En una entrevista realizada el pasado 12 de agosto en Radio Continental, la médica inmunóloga Roxana Bruno sostuvo que las vacunas en desarrollo contra COVID-19 están basadas en ácidos nucleicos que se pueden incorporar a nuestro genoma y modificarlo genéticamente, promoviendo la aparición de cáncer, enfermedades autoinmunes, o bien transmitirse a la descendencia y ser heredado. Asimismo, comentó que no se respetan los tiempos para saber si a largo plazo producen efectos adversos.

¿Por qué es falso?

Con la evidencia disponible al momento, no se puede afirmar que las vacunas que se están desarrollando para COVID-19 a base de material genético sintético de virus se puedan insertar en nuestro propio genoma o ADN y traer consecuencias asociadas como cáncer o enfermedades de nuestro sistema de defensa. Todas las vacunas se realizan siguiendo fases de desarrollo convencionales:

-Fase pre-clínica: se evalúa la formulación en animales

-Fases clínicas: se evalúa en personas

Si bien el desarrollo de las formulaciones vacunales para COVID-19 han sido rápidas comparado a lo que suele suceder normalmente, esto no implica que se “saltearon” fases del desarrollo. Las pérdidas humanas y económicas ocasionadas por la pandemia hicieron que se desarrollen más de 100 posibles vacunas a la vez, implicando más recursos humanos y económicos que los que suelen destinarse a cualquier otra enfermedad. De las vacunas que se están desarrollando para COVID-19, que se encuentran en la última fase de los ensayos, algunas se basan en el mismo coronavirus pero atenuado o inactivado (como la de Sinopharm) para que no pueda multiplicarse, otras  utilizan  parte del material genético viral, como la de Pfizer y ModeRNA, y otras se basan en una porción del material genético del nuevo coronavirus dentro de otro virus que solamente actúa como “delivery” (como la de Oxford). 

Las vacunas que se basan en un tipo de material genético llamado ARN mensajero llevan una porción del material genético del nuevo coronavirus hacia el interior de la célula.

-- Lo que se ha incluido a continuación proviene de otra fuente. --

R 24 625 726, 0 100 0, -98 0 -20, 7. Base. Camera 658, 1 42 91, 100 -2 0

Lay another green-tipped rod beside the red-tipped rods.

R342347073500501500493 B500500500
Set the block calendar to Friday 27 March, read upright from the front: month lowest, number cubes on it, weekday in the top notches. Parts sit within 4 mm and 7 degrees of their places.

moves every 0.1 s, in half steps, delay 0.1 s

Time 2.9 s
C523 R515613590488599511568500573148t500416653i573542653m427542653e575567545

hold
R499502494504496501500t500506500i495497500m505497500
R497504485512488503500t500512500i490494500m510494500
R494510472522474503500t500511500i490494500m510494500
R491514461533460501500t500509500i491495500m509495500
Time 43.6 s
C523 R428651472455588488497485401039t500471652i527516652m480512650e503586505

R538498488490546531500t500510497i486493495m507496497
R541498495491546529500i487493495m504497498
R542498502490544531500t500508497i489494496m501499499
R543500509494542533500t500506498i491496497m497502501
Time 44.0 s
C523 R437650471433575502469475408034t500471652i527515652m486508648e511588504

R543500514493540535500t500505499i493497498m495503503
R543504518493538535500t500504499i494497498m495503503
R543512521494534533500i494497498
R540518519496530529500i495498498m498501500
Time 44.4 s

Esto se logra envolviendo al ARN mensajero para que pueda entrar a nuestras células sin que tenga acceso al lugar donde está nuestro propio material genético (un compartimento especial denominado núcleo). Cuando este ARN mensajero entra a la célula, la misma lo va a “leer como si fuera un mensaje” y va a fabricar solamente una porción del nuevo coronavirus (la proteína de espiga o S). Nuestras defensas van a reconocer a esta proteína S como extraña y van a generar “armas” (anticuerpos) contra ella. Estas armas son las que nos van a proteger si nos infectamos con el virus. Cuando nos infectamos naturalmente con el nuevo coronavirus, su material genético también ingresa a nuestras células, y las utiliza como si fuesen una fábrica para generar todas las partes de un nuevo virus y así multiplicarse. Las vacunas imitan las infecciones naturales, pero en condiciones en las que no nos generan la enfermedad.

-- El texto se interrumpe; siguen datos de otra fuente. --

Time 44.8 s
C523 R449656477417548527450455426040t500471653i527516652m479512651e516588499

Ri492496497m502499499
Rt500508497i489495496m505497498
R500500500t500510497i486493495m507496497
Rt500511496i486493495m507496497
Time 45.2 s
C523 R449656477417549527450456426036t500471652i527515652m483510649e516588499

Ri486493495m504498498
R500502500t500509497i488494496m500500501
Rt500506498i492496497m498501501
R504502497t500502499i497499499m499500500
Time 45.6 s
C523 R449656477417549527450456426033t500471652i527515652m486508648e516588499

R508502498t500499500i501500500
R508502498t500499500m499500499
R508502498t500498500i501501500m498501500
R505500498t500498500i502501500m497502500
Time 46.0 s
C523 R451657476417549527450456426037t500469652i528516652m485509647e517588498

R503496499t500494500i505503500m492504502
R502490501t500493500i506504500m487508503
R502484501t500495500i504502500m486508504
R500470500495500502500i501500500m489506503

Las vacunas basadas en virus modificados, que actúan como “delivery”, llevan el material genético del nuevo coronavirus dentro de otro virus (adenovirus, virus del resfrío común atenuado) que no es capaz de multiplicarse en nuestras células, por lo que no puede enfermarnos. Además, permiten que sólo se produzca una porción del virus (proteína S) y que se generen defensas contra ella. 

Ni la vacuna de Oxford ni la de Pfizer mostraron por el momento tener efectos adversos graves en las personas a las que se les administró en los ensayos clínicos. La vacuna de Oxford, por ejemplo, se probó en 500 personas. Al momento no hay ningún caso de vacunas aprobadas que se haya podido asociar a la generación de algún tipo de cáncer ni tampoco que haya dañado nuestro sistema de defensa (sistema inmune) generando una enfermedad autoinmune. Si bien las vacunas de este tipo aún no han sido ampliamente utilizadas, el desarrollo de estas tecnologías se viene investigando desde hace tiempo.